Saat melahirkan anak kelima beda lagi ceritanya. Aku sudah merasa kontraksi sejak seminggu sebelumnya, anehnya setiap sudah jam 12 malam, tiba-tiba kontraksinya langsung raib berganti rasa kantuk, padahal selama seminggu itu pula suamiku sengaja mengambiul cuti tahunan demi mantengin istrinya karena tidak mau kecolongan lagi seperti saat anak keempat.
Sore itu menjelang Maghrib tiba-tiba saja hujan turun deras.

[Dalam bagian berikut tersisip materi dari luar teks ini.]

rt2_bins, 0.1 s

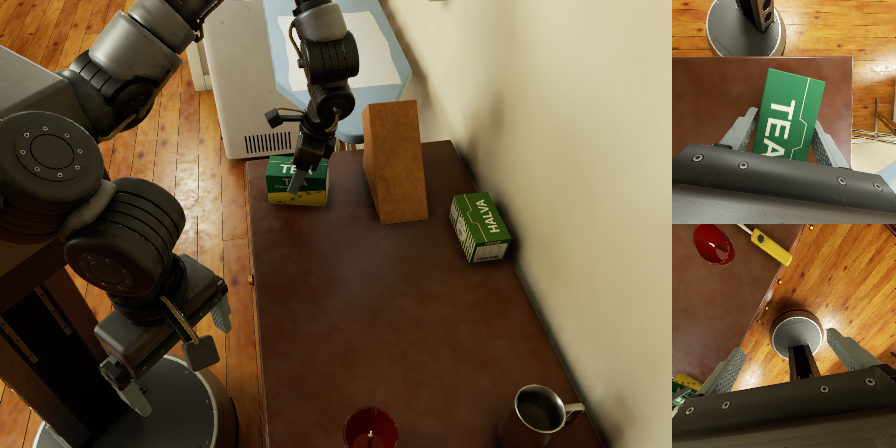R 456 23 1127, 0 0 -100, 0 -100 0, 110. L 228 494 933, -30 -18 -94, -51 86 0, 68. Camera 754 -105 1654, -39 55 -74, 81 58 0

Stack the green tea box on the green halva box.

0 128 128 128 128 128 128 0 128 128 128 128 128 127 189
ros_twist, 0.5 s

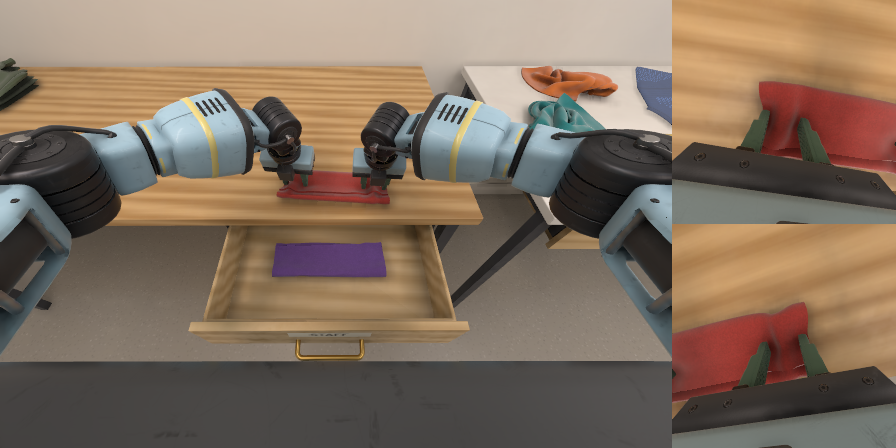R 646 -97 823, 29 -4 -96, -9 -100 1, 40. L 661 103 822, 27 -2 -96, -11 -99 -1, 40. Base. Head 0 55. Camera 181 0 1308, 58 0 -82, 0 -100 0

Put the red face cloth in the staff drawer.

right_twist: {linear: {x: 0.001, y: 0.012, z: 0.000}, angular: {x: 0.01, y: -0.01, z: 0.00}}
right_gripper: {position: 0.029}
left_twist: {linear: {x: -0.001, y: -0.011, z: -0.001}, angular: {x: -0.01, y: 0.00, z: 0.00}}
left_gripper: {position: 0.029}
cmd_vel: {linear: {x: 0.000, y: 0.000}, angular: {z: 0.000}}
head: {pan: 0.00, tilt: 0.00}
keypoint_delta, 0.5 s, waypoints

Aku sudah seminggu lewat hpl, dan sore itu aku sudah tak sanggup lagi saat mau siap-siap salat Maghrib. Suamiku ingin membawaku ke bidan, namun hujan tak juga reda. Saat adzan Maghrib berkumandang, rasanya aku sudah ingin mengejan, namun suamiku mengelus perutku sambil bilang,” sabar ya, jangan keluar dulu, tunggu Abi selesai salat dulu, ya?” Benar saja, setelah suamiku menuntaskan doa setelah salat, kembali rasa ingin mengejan menyerangku. Debaypun lahir setelah abinya siap menyambutnya.  
Masih dua minggu dari hpl saat kehamilan anak keenamku, namun malam itu aku sudah mulai merasa mulas setelah shalat Isya. Kupantau rasa mulasku yang jaraknya mulai mendekat.

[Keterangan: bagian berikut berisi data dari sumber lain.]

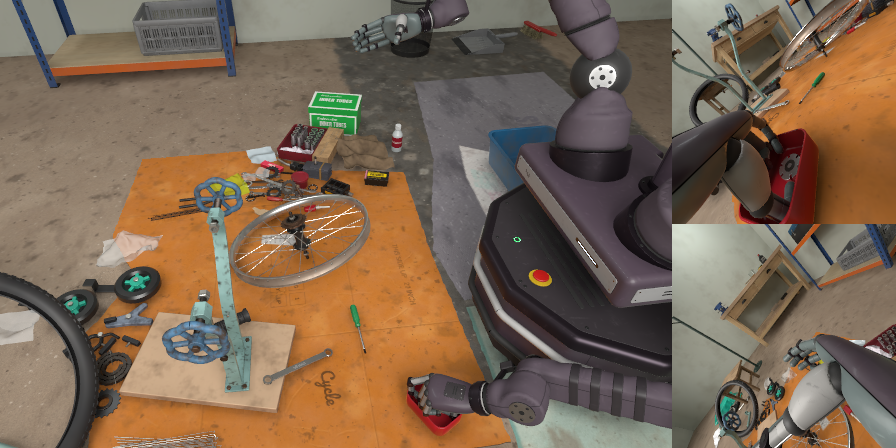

“Mudah-mudahan bisa lahiran pas hari Pahlawan, ya, mas?" Candaku pada suami.
"Hari Pahlawankan besok?" Sahut suamiku.
Aku masih belum juga berani bilang, apalagi melihat kelelahan di wajah suamiku dan besoknya beliau harus berangkat jam empat pagi untuk upacara. Pikirku, iya kalau aku beneran mau melahirkan, kalau nggak kan kasihan suamiku.

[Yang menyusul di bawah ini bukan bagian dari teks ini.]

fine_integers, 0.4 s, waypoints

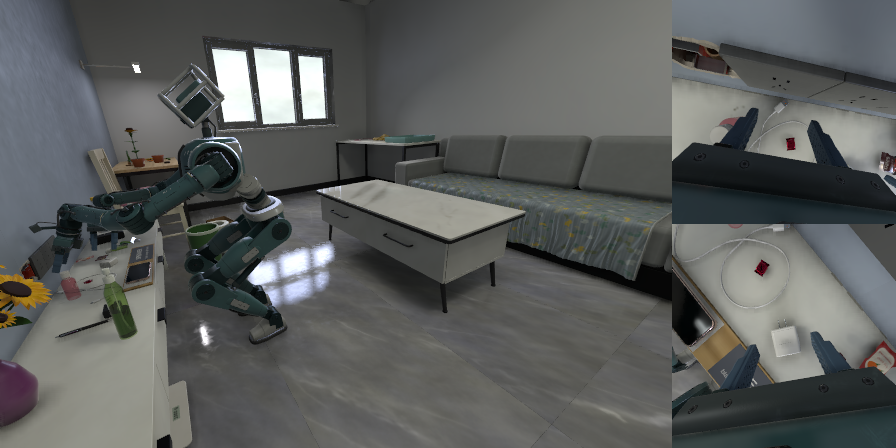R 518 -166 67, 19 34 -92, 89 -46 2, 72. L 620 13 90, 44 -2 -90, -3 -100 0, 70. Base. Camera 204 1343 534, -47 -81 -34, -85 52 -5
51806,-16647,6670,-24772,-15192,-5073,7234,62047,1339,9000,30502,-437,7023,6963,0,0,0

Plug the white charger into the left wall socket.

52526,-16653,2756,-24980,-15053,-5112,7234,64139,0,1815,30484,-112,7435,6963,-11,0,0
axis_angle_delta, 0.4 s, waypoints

Saat itu tanggal 9 November 2014, pukul sebelas malam kontraksi sudah lima menit sekali. Kulirik suamiku yang terlelap. Lagi-lagi aku ragu hendak membangunkannya. Sampai sekitar jam setengah duabelasan, suamiku terbangun dan mendekatiku.
"Kenapa belum tidur? Apa yang dirasakan?" Tanyanya. Aku hanya menggeleng, aku sudah tidak sanggup lagi bicara.
"Kenapa, Dek? Mules, ya? Udah kerasa mau lahiran?" Tanyanya lagi. Lagi-lagi aku hanya menggeleng.
"Aku mau buang air," jawabku menahan sakit, baru tiga langkah menuju kamar mandi, aku sudah tidak sanggup.
"Ayo kita ke bidan," suamiku memapahku kembali ke tempat tidur. Aku menggeleng.
"Kugendong, ya? Atau bidannya kupanggil ke sini," ujarnya lagi. Aku menggeleng karena memang sudah tak kuat menahan sakit. Suamiku yang penasaran memeriksa perut dan bagian bawahnya,"tuhkan sudah berdarah, sudah keluar darah, kamu sudah akan lahiran, ayo kita ke bidan!” Ujarnya panik. Aku tak sanggup menjawab, malah tiba-tiba saja ada keinginan kuat untuk mengejan, kontraksi yang kurasakan sudah tak terbendung lagi.
Akhirnya, setelah dua kali mengejan suara tangisan bayi terdengar keras sekali. Kami sama-sama tak menyangka kalau lagi-lagi harus menghadapi kelahiran di rumah tanpa ada orang medis.